Le nombre total de cellules nucléées est significativement plus élevé dans les cultures traitées avec le seul cocktail de cytokine. Malgré le nombre plus élevé de cellules nucléées totales, le nombre de cellules souches hématopoïétiques dans les cultures recevant le cocktail de cytokine seul reste faible pendant toute la période d’expansion, comparé aux cultures traitées avec le cocktail de cytokine et l’acide valproïque. Le plus grand nombre de cellules souches hématopoïétiques est généré dans les cultures traitées avec une combinaison du cocktail cytokine et de l’acide valproïque.
En particulier, la plus grande expansion est atteinte après cinq à sept jours suivant le traitement avec de l’acide valproïque. Ce nombre accru de cellules souches hématopoïétiques est corrélé avec une augmentation rapide du pourcentage de cellules souches hématopoïétiques, ce qui est notable dans les 24 heures suivant le traitement avec de l’acide valproïque. Bien que l’augmentation du pourcentage soit maintenue au cours des quatre premiers jours de la culture ex vivo, elle diminue progressivement après cinq à sept jours de traitement.
Cependant, cette diminution est inversement corrélée avec une augmentation du nombre absolu de cellules souches hématopoïétiques. L’augmentation rapide du pourcentage de cellules souches hématopoïétiques dans les cultures traitées à l’acide valproïque est due à l’acquisition du phénotype CD90. Les cellules CD34 positives exprimant le marqueur phénotypique CD90 atteignent près de 40 à 50% des cellules développées dans des cultures ex vivo traitées avec le cocktail cytokine et l’acide valproïque pendant quatre jours.
L’acquisition du phénotype CD90 est ensuite confirmée par l’expansion ex vivo des cellules CD34 positives hautement purifiées qui n’ont pas d’expression du marqueur CD90. Dans les 24 heures suivant le traitement à l’acide valproïque, près de 75 % des cellules ex vivo élargies expriment le CD90. Ce phénotype est fortement conservé pendant les quatre premiers jours dans ces cultures.
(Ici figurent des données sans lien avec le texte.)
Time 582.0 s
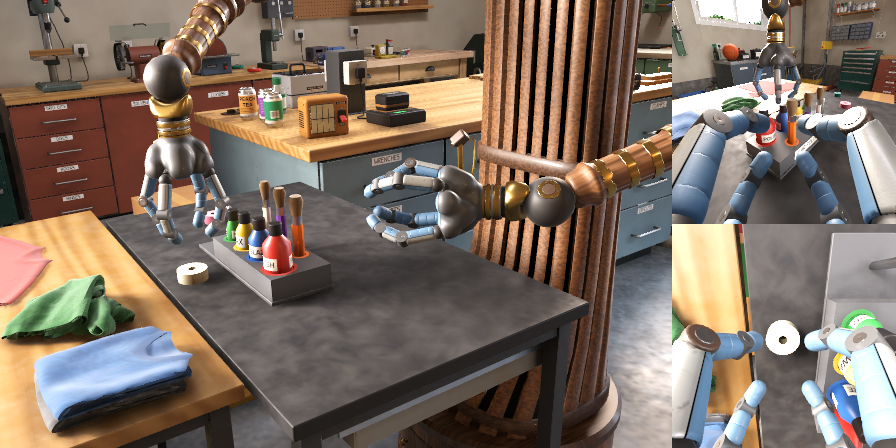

Le sang de cordon dilué doit être distribué très lentement au-dessus du gradient de densité tout en tenant le tube à un angle de 45 degrés pour créer deux couches distinctes. Après cette procédure d’expansion ex vivo, les cellules élargies peuvent être injectées dans les souris NSG myéloablated immunisées déficientes pour tester leur fonctionnalité et potentiel d’engraftment. Les cellules élargies peuvent être utilisées pour tester une variété de questions concernant la biologie du HSC humain et de souris et le rôle des différents gènes ou acteur critique sur l’intégrité fonctionnelle des HSC.
La fonctionnalité de hsc ex vivo étendu de l’unité humaine de sang de cordon ombilical, utilisant cette technique, sera bientôt examinée dans un essai clinique dans le patient présentant des malignités hématologiques qui exigent la transplantation allogenic de moelle. Cette technique nous a également permis d’étudier le mécanisme sous-jacent à l’expansion ex vivo avec le traitement VPA et d’obtenir des aperçus de la biologie des HSC primitifs.